March 26, 2023
The weakened economy and the opposite reaction
Hot Forex Review

The weakened economy and the opposite reaction

The new week started with PMI numbers from major economies, with lower-than-expected results. French manufacturing PMI in October at 47.4, was the lowest since May 2020, while the initial value of the service PMI recorded 51.3, approaching 51.0, which was seen earlier in August this year. In Germany, October manufacturing PMI hit a 28-month low of 45.7, while the initial value of the services PMI fell to 44.9, down from September 45.0. In Eurozone, the manufacturing PMI in October was 46.6, the lowest level since June 2020. The initial reading of the Eurozone services PMI also was 48.2, which is the lowest level since March 2021.

PMI and consumer confidence missed the expectations

In the UK, Rishi Sunak became prime minister on Tuesday after meeting with King Charles III at Buckingham Palace. While it was somehow welcomed by market participants, the heavy shadow of weak economic data has created many questions and doubts. Monday’s data show that the UK manufacturing PMI fell to 45.8 in October, the lowest since May 2020, while the services PMI recorded 47.5, which is again the lowest since January 2020. The UK economy technically is in recession.
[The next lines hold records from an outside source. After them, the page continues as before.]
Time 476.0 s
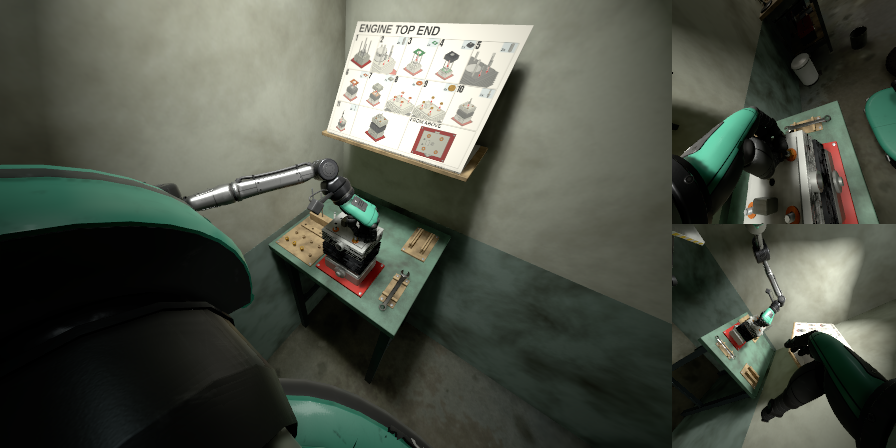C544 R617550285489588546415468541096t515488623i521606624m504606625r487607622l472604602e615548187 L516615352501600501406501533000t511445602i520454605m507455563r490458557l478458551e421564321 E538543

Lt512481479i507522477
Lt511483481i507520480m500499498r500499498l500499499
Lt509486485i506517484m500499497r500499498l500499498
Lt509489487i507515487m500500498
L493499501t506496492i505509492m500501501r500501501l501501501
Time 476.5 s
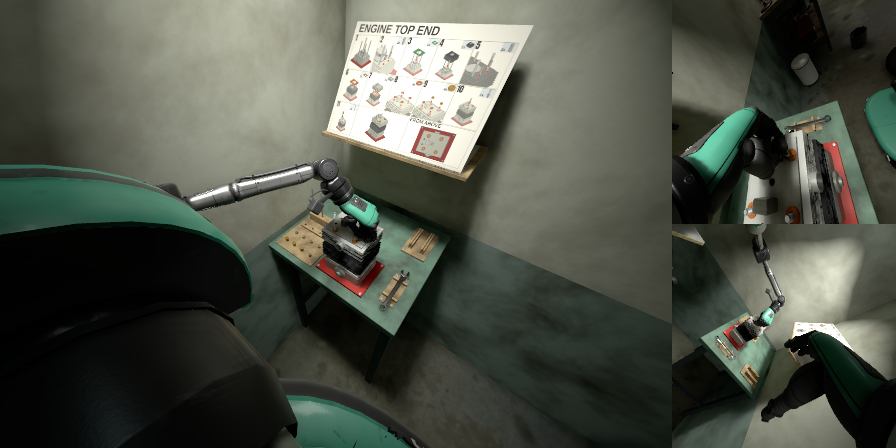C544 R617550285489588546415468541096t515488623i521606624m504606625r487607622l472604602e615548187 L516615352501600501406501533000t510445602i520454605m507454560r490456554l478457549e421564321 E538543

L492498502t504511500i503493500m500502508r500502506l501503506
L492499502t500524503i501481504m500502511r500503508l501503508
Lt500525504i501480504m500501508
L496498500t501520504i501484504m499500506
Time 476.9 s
Yesterday and after that Mrs. Truss was forced to step down due to a crusade from party officials for his previously announced fiscal plan, yields on 2-year and 10-year British government bonds fell 30 basis points on the day. On Tuesday decline continued and UK 10-year Gilt yields fell to 3.636. How Sunak going to save the economy from falling into a Great Recession, is one of his biggest conundrums since taking the job.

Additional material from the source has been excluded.